Hilton Head’s mayor turns zookeeper while medical world pleads for masking | Opinion
Hilton Head Island has the weakest mayor in the state.
Strangers can see that the island is a “zoo,” as a visiting PGA Tour player accurately described it last week.
Mayor John McCann has always said “residents first.” He campaigned on that.
But residents have been pleading in vain for four months for the Town of Hilton Head Island to treat the COVID-19 coronavirus pandemic as a public health issue rather than a business or personal rights issue.
The result is the “zoo,” with a crowded, unmasked island giving all appearances that there is no pandemic, even as numbers of infections and deaths rise dramatically here and statewide.
That is how we will be remembered. When the chips were down, we were a zoo.
The optics are that Hilton Head cares primarily for the visitor’s dollar, and that the chamber of commerce is in charge.
McCann joined a loud chorus of residents in questioning a popular restaurant group’s policy of not requiring workers to wear masks. So he believes in the masks, yet he doesn’t follow his convictions with actual policy.
Beaufort Mayor Billy Keyserling sent out an email message on Thursday was jarring. He shared with the public a letter from Russell Baxley, president and CEO of Beaufort Memorial Hospital.
First, Baxley drew attention to just how real the pandemic is, saying his organization “is weary and fatigued, and thought in late May and into early June we saw a light at the end of the tunnel. This light seems to get farther and farther away every day.”
And here’s why:
“This surge in positive cases is due directly to the lack of masking in public,” Baxley wrote.
Why Hilton Head has been so slow to accept this reality is mind-boggling.
As Greenville, Charleston, Columbia and Spartanburg invoke policies, our Beaufort County mayors are all behind. The state attorney general’s office endorses the legality of that.

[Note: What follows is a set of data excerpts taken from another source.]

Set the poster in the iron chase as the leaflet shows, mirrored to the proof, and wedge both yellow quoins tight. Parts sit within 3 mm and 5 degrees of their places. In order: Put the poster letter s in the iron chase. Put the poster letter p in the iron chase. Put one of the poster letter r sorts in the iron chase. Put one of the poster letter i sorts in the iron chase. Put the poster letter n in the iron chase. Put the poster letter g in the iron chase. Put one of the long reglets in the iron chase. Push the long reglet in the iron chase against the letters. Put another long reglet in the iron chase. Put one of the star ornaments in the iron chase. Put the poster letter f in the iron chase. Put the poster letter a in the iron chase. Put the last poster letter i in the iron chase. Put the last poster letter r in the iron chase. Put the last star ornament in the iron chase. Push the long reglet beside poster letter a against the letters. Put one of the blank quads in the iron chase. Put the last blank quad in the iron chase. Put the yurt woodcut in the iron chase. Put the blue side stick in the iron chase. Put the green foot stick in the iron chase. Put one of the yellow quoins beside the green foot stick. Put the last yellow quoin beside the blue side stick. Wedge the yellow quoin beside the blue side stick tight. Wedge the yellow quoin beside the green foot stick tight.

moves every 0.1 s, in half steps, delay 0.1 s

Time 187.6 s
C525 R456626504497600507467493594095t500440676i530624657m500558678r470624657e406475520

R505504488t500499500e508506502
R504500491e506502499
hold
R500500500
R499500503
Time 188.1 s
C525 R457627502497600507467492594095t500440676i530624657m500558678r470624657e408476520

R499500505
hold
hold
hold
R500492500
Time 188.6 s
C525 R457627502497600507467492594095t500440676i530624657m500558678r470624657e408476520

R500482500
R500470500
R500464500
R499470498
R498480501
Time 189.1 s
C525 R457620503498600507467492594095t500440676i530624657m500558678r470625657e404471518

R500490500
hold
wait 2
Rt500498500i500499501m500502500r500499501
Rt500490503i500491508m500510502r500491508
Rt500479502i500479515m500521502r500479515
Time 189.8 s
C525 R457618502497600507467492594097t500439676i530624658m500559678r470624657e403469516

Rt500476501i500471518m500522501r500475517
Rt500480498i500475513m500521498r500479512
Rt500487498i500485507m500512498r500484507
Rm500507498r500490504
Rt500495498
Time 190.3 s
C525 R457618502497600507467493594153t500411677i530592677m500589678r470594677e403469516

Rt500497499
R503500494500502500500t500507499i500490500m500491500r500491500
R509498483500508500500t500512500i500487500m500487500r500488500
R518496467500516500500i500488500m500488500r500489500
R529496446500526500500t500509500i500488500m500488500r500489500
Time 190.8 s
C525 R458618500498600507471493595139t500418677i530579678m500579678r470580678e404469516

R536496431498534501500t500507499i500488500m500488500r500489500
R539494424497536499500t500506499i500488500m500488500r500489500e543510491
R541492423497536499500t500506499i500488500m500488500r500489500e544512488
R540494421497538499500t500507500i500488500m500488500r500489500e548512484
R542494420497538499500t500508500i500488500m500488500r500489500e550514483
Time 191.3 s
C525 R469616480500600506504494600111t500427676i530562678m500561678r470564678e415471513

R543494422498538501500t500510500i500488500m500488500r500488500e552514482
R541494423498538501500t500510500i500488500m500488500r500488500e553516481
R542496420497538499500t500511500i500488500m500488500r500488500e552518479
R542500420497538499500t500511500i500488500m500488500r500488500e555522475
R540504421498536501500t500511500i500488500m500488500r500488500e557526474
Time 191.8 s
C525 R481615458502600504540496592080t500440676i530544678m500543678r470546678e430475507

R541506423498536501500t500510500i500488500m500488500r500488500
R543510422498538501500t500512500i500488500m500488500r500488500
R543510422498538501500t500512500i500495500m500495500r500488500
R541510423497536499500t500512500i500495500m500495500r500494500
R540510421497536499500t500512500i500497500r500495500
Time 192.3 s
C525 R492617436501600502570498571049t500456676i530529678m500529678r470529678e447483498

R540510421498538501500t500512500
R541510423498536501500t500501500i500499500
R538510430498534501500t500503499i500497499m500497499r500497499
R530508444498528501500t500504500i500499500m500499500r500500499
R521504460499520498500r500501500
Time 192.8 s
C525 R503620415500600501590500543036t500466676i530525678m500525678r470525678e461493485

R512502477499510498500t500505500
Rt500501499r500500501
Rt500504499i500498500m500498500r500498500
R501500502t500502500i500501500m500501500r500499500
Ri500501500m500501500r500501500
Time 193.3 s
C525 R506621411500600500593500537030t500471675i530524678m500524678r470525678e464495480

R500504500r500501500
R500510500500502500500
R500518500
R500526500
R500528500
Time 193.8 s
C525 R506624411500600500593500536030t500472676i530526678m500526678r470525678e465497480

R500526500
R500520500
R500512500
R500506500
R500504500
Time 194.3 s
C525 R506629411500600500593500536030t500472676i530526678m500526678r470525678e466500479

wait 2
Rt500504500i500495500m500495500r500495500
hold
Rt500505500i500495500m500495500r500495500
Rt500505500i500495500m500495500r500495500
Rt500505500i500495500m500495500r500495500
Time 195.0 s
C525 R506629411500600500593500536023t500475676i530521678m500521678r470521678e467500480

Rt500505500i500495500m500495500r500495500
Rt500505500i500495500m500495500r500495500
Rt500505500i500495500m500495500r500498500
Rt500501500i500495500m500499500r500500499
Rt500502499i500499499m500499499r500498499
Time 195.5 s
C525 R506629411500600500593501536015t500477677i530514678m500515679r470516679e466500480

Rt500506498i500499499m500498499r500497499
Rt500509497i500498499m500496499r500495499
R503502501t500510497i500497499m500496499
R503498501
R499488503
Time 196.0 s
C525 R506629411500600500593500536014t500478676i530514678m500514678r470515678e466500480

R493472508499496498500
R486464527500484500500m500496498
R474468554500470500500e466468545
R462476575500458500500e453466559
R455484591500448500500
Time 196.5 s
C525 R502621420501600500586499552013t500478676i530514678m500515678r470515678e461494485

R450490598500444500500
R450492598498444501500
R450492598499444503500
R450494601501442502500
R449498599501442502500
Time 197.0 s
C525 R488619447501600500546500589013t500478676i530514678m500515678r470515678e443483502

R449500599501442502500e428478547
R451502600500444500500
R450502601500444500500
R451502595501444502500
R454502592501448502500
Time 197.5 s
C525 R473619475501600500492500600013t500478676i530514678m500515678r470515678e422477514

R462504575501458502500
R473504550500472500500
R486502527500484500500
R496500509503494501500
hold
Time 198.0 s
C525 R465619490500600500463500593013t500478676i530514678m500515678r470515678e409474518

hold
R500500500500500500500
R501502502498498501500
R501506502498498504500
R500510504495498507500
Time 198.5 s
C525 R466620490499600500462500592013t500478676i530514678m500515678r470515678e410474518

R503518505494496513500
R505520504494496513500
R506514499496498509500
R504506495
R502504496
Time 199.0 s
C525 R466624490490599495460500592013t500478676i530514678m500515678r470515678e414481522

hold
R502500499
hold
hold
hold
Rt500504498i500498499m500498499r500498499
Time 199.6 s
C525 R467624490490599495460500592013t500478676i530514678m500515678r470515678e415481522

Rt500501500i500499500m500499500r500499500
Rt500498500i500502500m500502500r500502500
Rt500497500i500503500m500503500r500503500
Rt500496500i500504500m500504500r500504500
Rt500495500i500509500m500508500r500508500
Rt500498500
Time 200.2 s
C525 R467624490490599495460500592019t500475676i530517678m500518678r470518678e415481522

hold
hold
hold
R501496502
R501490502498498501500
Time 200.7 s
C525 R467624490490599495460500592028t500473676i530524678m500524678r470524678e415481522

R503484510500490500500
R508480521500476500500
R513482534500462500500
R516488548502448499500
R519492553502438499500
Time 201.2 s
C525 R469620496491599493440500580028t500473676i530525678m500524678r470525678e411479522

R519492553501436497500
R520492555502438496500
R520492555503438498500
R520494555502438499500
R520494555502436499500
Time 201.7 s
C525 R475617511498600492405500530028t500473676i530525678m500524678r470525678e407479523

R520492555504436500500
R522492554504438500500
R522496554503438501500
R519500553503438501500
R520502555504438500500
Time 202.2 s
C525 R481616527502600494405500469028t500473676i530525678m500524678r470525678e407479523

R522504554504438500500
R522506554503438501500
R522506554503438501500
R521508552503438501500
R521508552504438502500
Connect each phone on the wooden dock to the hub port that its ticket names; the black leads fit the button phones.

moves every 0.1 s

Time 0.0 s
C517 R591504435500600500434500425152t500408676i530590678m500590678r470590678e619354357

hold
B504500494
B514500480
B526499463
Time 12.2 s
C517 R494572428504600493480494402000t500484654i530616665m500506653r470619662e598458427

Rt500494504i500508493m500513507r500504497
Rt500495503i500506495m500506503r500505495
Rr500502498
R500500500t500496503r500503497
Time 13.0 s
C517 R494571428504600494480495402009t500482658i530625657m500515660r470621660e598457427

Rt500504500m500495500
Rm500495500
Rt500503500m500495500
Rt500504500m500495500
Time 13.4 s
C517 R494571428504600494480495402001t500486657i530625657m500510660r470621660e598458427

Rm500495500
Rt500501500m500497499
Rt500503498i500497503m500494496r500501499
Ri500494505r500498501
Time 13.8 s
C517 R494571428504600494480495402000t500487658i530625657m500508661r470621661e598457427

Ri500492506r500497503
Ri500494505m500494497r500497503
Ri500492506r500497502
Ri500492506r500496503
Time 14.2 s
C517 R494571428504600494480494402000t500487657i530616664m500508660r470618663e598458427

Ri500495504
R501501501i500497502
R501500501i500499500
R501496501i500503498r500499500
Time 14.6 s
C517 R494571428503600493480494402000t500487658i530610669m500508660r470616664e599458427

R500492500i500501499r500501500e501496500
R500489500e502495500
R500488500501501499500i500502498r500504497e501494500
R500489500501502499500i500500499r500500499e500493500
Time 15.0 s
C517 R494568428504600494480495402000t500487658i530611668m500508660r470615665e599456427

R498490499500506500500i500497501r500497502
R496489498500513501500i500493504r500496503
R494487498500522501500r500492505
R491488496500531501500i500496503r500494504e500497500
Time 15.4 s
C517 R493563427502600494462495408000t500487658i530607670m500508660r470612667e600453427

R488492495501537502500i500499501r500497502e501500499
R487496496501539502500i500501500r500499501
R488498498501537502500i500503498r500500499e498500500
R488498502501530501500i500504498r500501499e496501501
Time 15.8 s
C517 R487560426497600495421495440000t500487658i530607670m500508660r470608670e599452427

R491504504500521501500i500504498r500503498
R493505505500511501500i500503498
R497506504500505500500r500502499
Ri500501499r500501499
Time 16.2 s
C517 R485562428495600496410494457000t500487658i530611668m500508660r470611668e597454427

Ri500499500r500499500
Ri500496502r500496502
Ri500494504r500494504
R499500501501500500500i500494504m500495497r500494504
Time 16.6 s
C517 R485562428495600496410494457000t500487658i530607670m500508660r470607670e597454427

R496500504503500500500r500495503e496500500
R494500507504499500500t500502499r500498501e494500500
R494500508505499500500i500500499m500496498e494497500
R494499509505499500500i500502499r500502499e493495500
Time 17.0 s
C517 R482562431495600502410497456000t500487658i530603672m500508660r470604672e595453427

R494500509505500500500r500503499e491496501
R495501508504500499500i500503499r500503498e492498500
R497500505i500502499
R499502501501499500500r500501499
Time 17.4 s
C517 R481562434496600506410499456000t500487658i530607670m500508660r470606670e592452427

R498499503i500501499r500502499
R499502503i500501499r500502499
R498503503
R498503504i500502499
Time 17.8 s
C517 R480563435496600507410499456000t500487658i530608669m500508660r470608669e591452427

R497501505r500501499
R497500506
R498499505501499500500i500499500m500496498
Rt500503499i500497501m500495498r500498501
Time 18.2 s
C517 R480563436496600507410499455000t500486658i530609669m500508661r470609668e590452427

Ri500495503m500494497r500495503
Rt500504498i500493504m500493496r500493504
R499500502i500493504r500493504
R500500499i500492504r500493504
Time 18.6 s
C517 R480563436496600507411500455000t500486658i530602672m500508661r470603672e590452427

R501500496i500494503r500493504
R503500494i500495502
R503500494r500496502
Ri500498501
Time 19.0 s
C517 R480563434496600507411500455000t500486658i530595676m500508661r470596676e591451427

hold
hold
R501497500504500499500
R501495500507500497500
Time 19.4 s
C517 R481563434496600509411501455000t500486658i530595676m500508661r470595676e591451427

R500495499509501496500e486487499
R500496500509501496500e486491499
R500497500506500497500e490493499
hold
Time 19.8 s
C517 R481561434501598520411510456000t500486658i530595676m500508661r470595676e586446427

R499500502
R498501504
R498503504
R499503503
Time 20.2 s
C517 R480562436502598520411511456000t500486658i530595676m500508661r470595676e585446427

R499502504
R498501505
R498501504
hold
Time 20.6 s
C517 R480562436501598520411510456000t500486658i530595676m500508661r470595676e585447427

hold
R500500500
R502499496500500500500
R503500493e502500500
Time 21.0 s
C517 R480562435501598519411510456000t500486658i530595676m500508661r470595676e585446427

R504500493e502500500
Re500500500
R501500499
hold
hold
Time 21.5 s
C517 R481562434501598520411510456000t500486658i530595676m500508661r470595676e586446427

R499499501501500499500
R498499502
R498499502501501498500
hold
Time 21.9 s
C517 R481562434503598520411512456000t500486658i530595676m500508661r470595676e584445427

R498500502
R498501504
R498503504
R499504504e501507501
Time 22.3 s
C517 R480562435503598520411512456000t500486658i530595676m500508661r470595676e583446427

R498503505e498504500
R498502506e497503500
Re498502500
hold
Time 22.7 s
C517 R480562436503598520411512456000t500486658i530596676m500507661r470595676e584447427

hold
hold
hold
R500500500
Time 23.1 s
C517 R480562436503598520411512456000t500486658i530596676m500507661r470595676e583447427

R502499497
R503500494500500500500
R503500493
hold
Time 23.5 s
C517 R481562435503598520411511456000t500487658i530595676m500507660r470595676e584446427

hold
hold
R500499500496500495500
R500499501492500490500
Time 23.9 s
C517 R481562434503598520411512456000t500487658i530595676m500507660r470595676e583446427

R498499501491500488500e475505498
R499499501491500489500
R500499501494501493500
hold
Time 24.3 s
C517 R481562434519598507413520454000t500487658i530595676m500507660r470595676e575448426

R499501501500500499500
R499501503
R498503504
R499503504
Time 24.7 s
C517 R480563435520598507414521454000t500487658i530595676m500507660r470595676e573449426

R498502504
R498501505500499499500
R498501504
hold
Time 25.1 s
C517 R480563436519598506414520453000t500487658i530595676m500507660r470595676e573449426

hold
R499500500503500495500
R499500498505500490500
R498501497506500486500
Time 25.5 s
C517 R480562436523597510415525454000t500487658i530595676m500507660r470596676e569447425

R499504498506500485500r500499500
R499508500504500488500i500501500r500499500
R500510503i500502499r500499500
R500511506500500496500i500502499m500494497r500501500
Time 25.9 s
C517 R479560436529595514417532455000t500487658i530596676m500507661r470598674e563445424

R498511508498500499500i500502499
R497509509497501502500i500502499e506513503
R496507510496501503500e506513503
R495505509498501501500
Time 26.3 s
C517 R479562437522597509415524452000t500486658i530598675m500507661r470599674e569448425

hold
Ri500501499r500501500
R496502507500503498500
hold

Hilton Head Town Council plans to address on Monday a simple measure that national and local health leaders — not to mention residents — have been pleading for for weeks.
The drafted ordinance puts the onus for safety on employees, not patrons/tourists/residents. Masks are required at grocery stores and pharmacies. But not in public places where there are likely to be crowds. That seems weak.
The mask is not a silver bullet that will clear out all infections. It won’t. But listen to Beaufort’s hospital director, with our emphasis added:
“I don’t believe it is reasonable to expect Beaufort or South Carolina to shut down again, but the only way to avoid another shut down is universal masking in public.
“The only way to avoid overwhelming the hospital in a second wave is universal masking.
“The only way to stop this current surge is universal masking.
“The only way to save lives is universal masking.
“If we are waiting on the hospital to fill up before we sound the alarms, then it is already too late, so the hospital is sounding them now.
“Our objective should be to keep people out of the hospital, not wait until the hospital is full, but at this rate, it will not be long until that time comes as admissions and deaths are a lagging indicator and what we should be watching is the continued increase in positive tests.”
What’s Hilton Head’s mayor watching? Hotel occupancy rates?